Counsel for the appellant conceded that Dr Carroll had expressed the opinion that the mental condition from which Mr Johnson suffers had had limited causal relationship on the offending and on his moral culpability and had also said that his psychiatric condition would not make his period in prison more burdensome than for a person not suffering from that mental condition. Nevertheless, counsel submitted that both the psychiatric condition and his cognitive problems had had some effect on his appreciation of the wrongfulness of his offending and submitted that his paranoid schizophrenia required moderation of the emphasis to be placed on general and specific deterrence.
In re‑sentencing the appellant, both his guilty plea and his appalling family background are significant mitigating factors. As the sentencing judge acknowledged, the appellant was exposed to violence within his family, spent time in foster care and in numerous refuges. On the other hand, he has a long history of substance abuse which, in addition to his mental illness, will make his rehabilitation particularly difficult.
The offending in this case was serious. Three of the victims of his offences provided victim impact statements which referred to their intense and long lasting fears for their safety as a result of the offences covered by charges 6‑11 and 12.
Further, the appellant has an appalling criminal history which includes three prior convictions for burglary, seven prior convictions for theft of a motor vehicle, two prior convictions for theft, two prior convictions for aggravated burglary and one prior conviction for handling stolen goods.
Many of these offences appear to have occurred as a consequence of his drug addiction. Dr Carroll suggests that his paranoid schizophrenia did not become manifest until his late 20s, so it cannot be said that the previous offending was attributable to his mental illness.
Conclusion
In my view the sentences imposed on the appellant should be slightly reduced. Despite Dr Carroll’s opinion that the appellant’s psychotic symptoms were not a significant causal factor in his offending, some reduction is appropriate because of the decreased emphasis to be placed on general and specific deterrence as a result of the appellant’s mental illness.
The appellant’s appeal is allowed and the sentences of 12 months imprisonment imposed on charges 2, 5, 8, 9 and 15 are set aside. In lieu thereof, sentences of six months imprisonment are imposed on each of those charges.
The base sentence is the two years’ term of imprisonment imposed on Charge 3. I make the following orders for cumulation: two months on Charge 1, one month on Charge 4, four months on Charge 6, four months on Charge 7, four months on Charge 10, one month on Charge 11, one month on Charge 12, three months on Charge 13, one month on Charge 14, three months on Charge 23. As I have said, this amounts to a total effective sentence of four years.
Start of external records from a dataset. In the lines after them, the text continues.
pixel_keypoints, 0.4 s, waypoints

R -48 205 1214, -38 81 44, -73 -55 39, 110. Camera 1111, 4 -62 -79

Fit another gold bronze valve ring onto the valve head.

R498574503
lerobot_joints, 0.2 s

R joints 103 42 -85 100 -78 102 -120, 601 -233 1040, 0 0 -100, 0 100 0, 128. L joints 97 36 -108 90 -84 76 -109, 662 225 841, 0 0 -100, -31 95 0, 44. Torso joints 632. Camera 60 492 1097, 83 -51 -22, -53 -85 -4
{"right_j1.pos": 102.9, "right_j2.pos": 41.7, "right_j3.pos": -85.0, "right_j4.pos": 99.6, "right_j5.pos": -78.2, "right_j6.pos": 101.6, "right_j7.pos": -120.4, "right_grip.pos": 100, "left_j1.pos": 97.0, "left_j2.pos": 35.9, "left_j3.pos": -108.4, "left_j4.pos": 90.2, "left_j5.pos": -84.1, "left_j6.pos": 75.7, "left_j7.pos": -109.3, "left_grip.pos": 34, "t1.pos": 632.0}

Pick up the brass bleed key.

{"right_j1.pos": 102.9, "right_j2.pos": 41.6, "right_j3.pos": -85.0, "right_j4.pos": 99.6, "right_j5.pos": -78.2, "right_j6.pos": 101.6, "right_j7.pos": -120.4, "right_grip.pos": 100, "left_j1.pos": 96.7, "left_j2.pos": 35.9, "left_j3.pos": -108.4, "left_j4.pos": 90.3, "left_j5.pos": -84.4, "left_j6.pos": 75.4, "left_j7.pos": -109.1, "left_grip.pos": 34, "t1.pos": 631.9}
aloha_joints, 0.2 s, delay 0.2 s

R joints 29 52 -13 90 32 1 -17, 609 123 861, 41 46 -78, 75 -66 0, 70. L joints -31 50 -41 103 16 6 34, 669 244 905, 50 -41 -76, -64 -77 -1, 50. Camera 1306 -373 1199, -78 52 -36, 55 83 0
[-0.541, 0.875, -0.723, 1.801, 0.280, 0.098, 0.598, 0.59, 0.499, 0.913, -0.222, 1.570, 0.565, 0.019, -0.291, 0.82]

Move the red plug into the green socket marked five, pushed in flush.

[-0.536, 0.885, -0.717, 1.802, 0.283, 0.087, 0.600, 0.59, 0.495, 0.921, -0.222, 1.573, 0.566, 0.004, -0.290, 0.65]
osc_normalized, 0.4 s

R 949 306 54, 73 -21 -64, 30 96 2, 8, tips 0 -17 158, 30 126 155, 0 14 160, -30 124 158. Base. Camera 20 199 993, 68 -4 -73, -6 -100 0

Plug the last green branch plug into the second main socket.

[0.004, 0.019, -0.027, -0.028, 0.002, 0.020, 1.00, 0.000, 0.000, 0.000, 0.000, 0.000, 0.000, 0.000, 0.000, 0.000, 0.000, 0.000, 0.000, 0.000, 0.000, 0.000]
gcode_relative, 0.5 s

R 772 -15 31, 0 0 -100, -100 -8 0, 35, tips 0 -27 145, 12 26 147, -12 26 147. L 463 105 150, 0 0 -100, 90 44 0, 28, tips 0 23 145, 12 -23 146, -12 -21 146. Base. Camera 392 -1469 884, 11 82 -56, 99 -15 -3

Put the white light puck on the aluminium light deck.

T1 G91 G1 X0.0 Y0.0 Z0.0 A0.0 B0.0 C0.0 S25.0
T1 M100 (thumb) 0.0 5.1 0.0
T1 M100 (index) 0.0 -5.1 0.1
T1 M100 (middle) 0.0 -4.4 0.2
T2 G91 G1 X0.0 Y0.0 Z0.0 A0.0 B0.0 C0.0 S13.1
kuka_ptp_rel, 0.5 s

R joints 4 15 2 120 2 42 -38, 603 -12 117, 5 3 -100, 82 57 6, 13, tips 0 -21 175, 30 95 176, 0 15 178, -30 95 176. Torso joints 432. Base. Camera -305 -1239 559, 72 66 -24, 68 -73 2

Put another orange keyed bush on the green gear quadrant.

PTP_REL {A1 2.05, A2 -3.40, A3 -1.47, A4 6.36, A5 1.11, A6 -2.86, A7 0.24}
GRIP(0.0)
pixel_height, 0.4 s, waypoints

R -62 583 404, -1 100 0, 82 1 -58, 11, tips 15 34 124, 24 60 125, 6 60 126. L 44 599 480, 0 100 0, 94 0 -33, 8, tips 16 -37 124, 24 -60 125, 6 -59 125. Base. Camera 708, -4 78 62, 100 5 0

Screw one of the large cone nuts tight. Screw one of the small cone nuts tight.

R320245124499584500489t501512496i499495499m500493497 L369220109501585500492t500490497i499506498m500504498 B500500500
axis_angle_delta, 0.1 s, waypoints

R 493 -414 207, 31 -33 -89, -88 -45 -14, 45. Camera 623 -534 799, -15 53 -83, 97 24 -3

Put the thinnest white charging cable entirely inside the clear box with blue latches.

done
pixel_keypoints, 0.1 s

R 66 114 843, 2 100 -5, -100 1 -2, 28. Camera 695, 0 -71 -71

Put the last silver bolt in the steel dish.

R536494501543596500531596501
The non‑parole period to be imposed is three years’ imprisonment.
It is declared that a period of 487 days (not including today) be recorded as already served under sentence and it is ordered that the fact that the declaration was made and its details be noted in the records of the Court.
All other ancillary orders made are confirmed.
Pursuant to s 6AAA of the Sentencing Act, the Court declares that if it had not been for the guilty plea, Mr Johnson would have been sentenced to a total effective sentence of five years and six months with a non‑parole period of 44 months.
Since exceptional circumstances have been made out, these sentences are to be served concurrently with the sentence previously imposed following the breach of parole.
COGHLAN JA:
I agree.
It should be noted in relation to re-sentencing the appellant, the fact that he had completed courses during the time of his incarceration was taken into account, the relevant certificates having been provided on the hearing of the application.